I don’t understand this language purification stuff, political or not.
bennyblanco1978@reddit
🤣 what a 🤡
thro14away@reddit
Istanbul, Ankara, Kayseri, Izmir, Iznik, Niksar, Izmit, Mersin, Antalya, Samsun, Trabzon, Sivas, Antakya, Iskenderun, Edirne, Kütahya, Tokat, Amasya, Sinop and more to follow?
RasyonelRumi@reddit
My name is Ege though. This dickhead’s name is Arabic, derived from Hebrew. Pointless af.
Acryptobat@reddit
It is a political stance and message , you bunch trying to explain it with logic. it means Turkiye has unfinished business. Whether we like it or not there will be some sort of conflict in that region
cosmic-potatoe@reddit
Yusuf Tekin is an idiot. They re elected with rigged election and now %70 of the population are against them. And they control everything not not give another person power. Plase don’t generalize Turkish people with a single idiotic person.

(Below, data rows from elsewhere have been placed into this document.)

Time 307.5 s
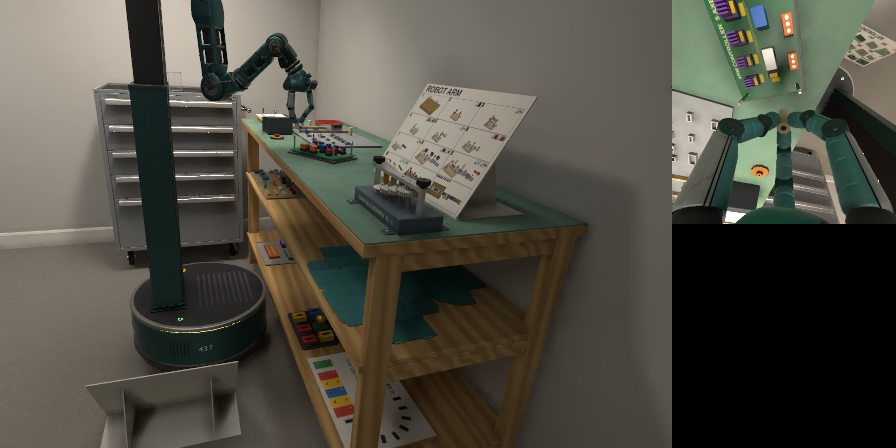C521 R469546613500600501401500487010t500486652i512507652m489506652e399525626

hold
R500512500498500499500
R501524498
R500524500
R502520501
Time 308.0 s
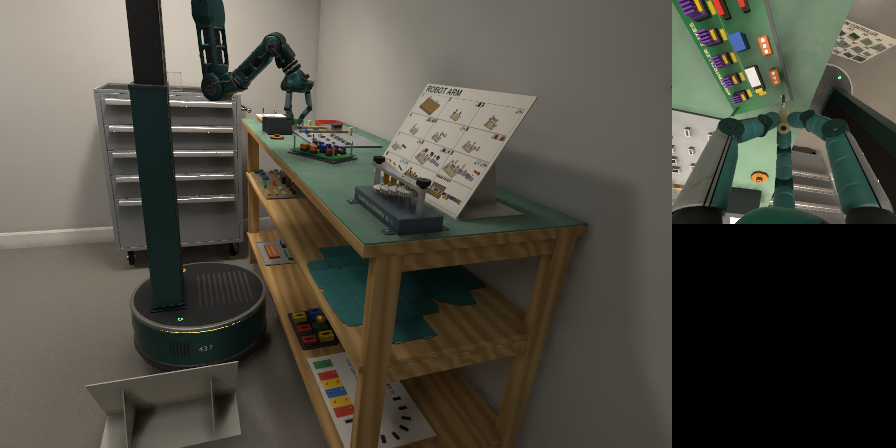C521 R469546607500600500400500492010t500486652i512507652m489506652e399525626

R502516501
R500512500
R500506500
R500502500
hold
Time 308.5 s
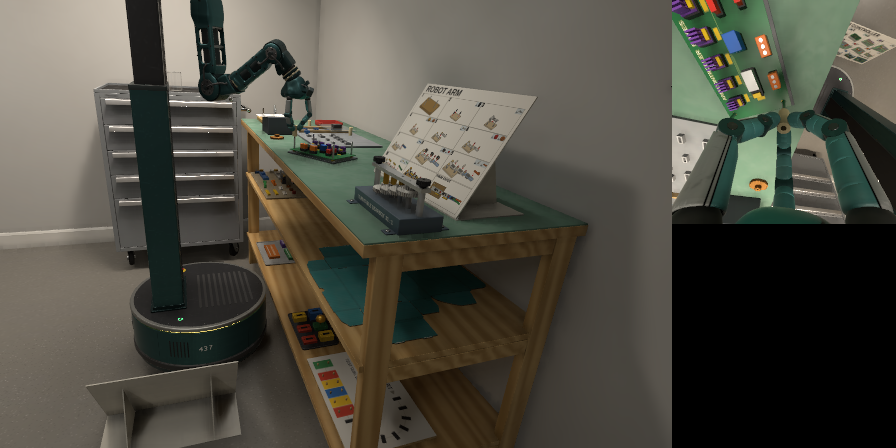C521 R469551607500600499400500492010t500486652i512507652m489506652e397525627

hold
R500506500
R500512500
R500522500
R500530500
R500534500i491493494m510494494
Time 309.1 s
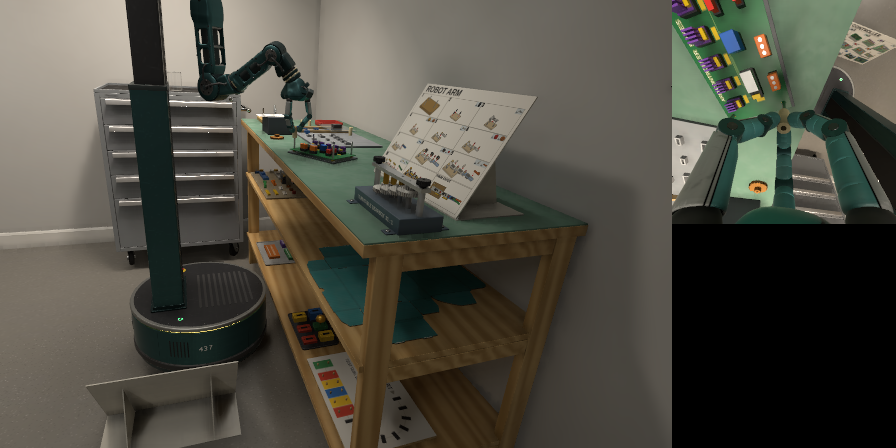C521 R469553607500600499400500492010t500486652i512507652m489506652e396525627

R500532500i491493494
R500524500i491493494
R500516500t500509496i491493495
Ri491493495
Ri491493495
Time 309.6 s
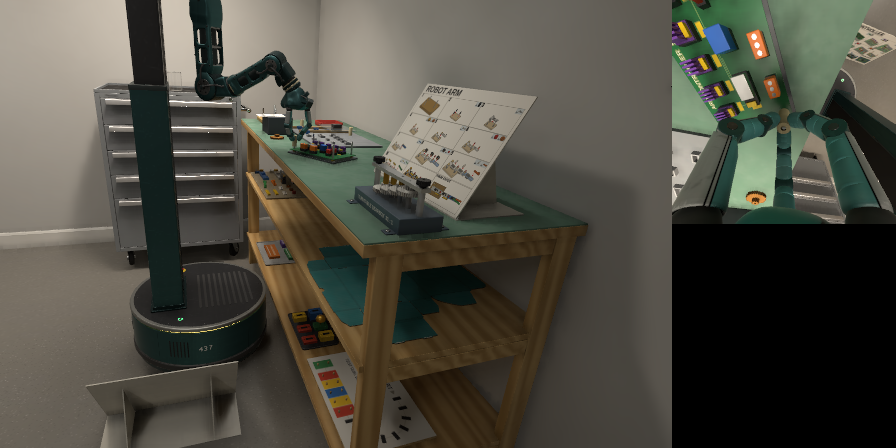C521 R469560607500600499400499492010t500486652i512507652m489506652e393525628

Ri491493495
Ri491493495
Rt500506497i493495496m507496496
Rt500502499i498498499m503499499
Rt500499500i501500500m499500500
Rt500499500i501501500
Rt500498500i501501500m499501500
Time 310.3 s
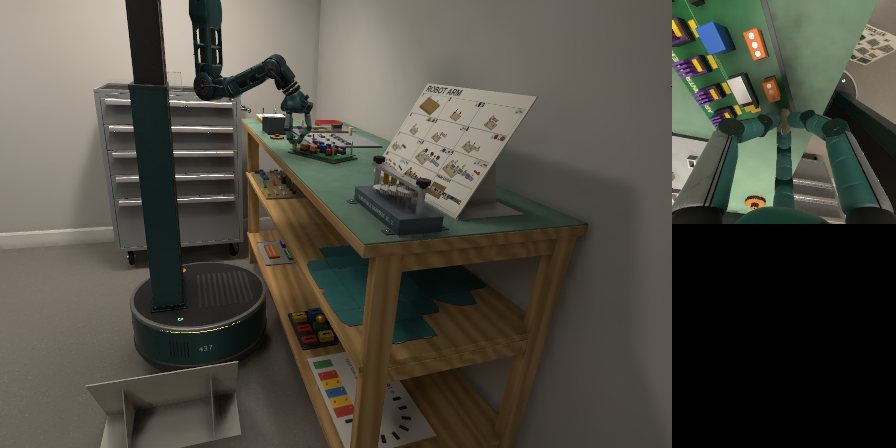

Also, please don’t take this kind of person’s claims too seriously. They do not represent the people as a whole. If there are 20 people in a room and 15 of them clearly say “A,” but one person insists it is “B,” would you consider “B” to be the correct answer? Probably not. In today’s world, it has become very easy to manipulate media and create loud narratives online, but what matters most is what the majority of ordinary people actually think and say. And right now, in more autocratic countries like Turkey or Russia, the rulers do not necessarily represent the majority of the population. So until there is a real systemic change, please do not treat those kinds of claims as if they reflect the will of the people. They are a minority, and they do not truly represent the country or its people.
lordraiden112@reddit
Trump sea of big macs
notnotnotnotgolifa@reddit
Nation saved
Ninevolts@reddit
Yusuf Tekin is one of the favorites to replace Erdogan, should he leaves or dies. He's just making a name for himself, competing with other favorites, such as Hakan Fidan, Selcuk Bayraktar and Fahrettin Altun.

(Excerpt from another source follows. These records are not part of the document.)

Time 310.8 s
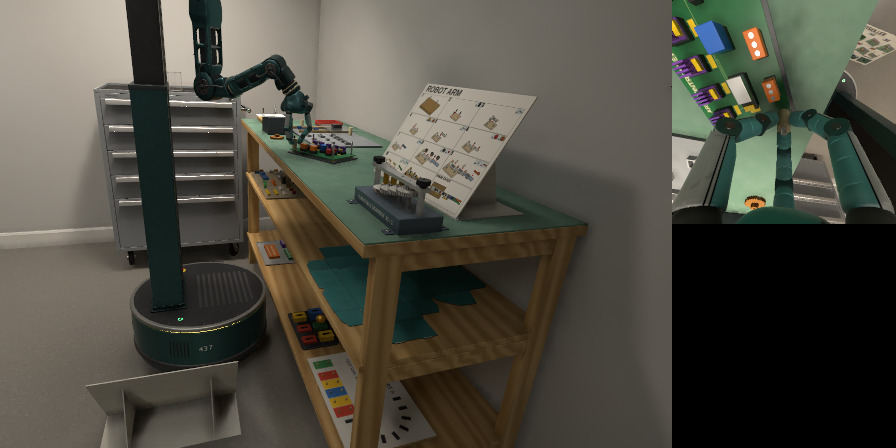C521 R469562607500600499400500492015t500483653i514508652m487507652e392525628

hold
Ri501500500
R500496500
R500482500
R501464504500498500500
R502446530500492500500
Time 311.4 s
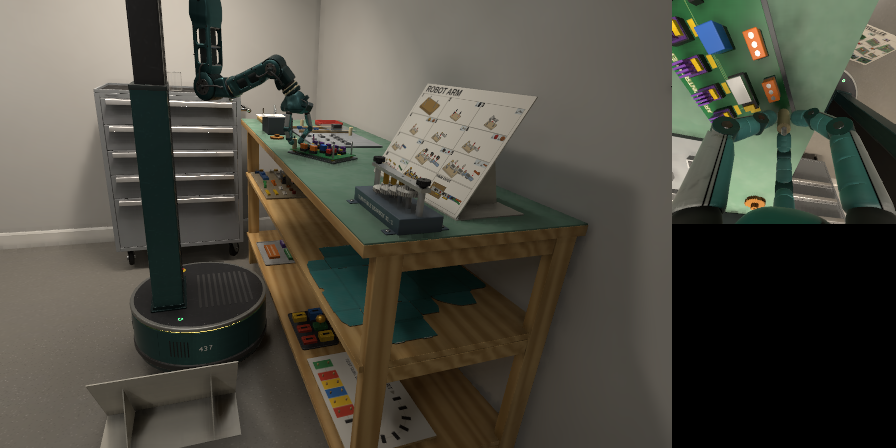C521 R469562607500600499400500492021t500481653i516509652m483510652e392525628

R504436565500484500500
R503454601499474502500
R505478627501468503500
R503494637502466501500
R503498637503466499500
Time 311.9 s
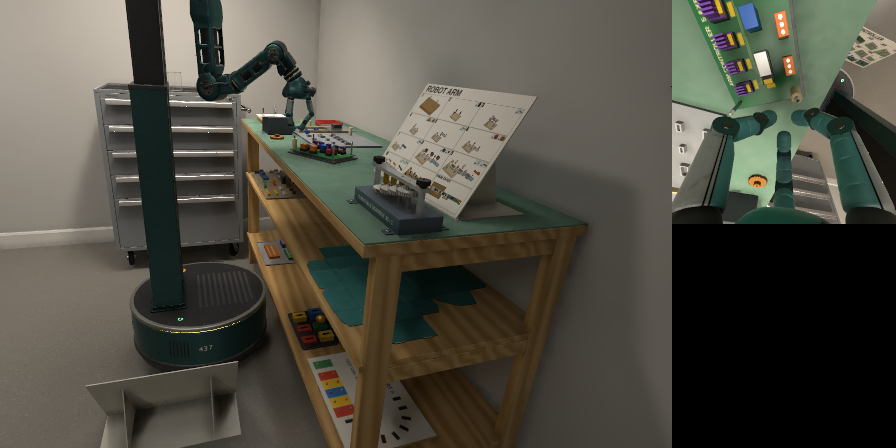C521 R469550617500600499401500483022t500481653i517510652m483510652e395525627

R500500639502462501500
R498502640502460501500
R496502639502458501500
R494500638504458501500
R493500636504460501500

Ege is one of the most common boys name in Turkey. This is like the stupidest idea he came up with. Won't work.
Bugatsas11@reddit
Then they should also change the name of Istanbul. It is also Greek
Arge_Deianira@reddit
It's a choice, a stupid one, but a choice!
Atactos@reddit
Nonsensical nationalism destroys the region once again
bangobangohehehe@reddit
That makes sense because I'm Bulgarian "Aegean" sounds like your're saying "is gay". Wait... This isn't balkans_irl...
DimGenn2@reddit
"Sea of Islands." And who, pray tell, owns said islands, again?
Thalassophoneus@reddit
Wow. Very creative name.
Designer-Touch9263@reddit
What an joke, when I see this type of politicians, I think everybody can be one...
Nicolas_Winter@reddit
Will 3rd world politicians ever mature past the angsty teenager phase?
Zaharyazz@reddit
He is a clown guys. Don't mind him.
georgeofthajungle1@reddit
Gulf of Arche de Trump Islands International
Substantial-One1934@reddit
We call it White sea,Бяло море , why and what the reason to call it with so many names
capracucinciiezi@reddit
Marea Insulelor in Romanian. Sounds like crap. Also most seas have islands anyway so it will be very confusing. Stupid idea.
jaunmilijej@reddit
What I think is I hope the entire government perishes miserably ❤️
ilkesenyurt@reddit
He is a sharia supporting fascist muppet of Erdogan. Nothing this person says or wants has any value and does not represent the general population of Türkiye. Please be aware of this while making a comment.
ZemlyaNovaya@reddit
Sea of Islands is what it was called during the empire and just now their government has a massive boner for Ottoman times so I guess this isn’t really that out of the blue.
Besides both countries are nearing their election cycles and you know how it is with these two when it’s that time of the year!
chrstianelson@reddit
This islamist mf is the worst thing that ever happened to the Turkish education.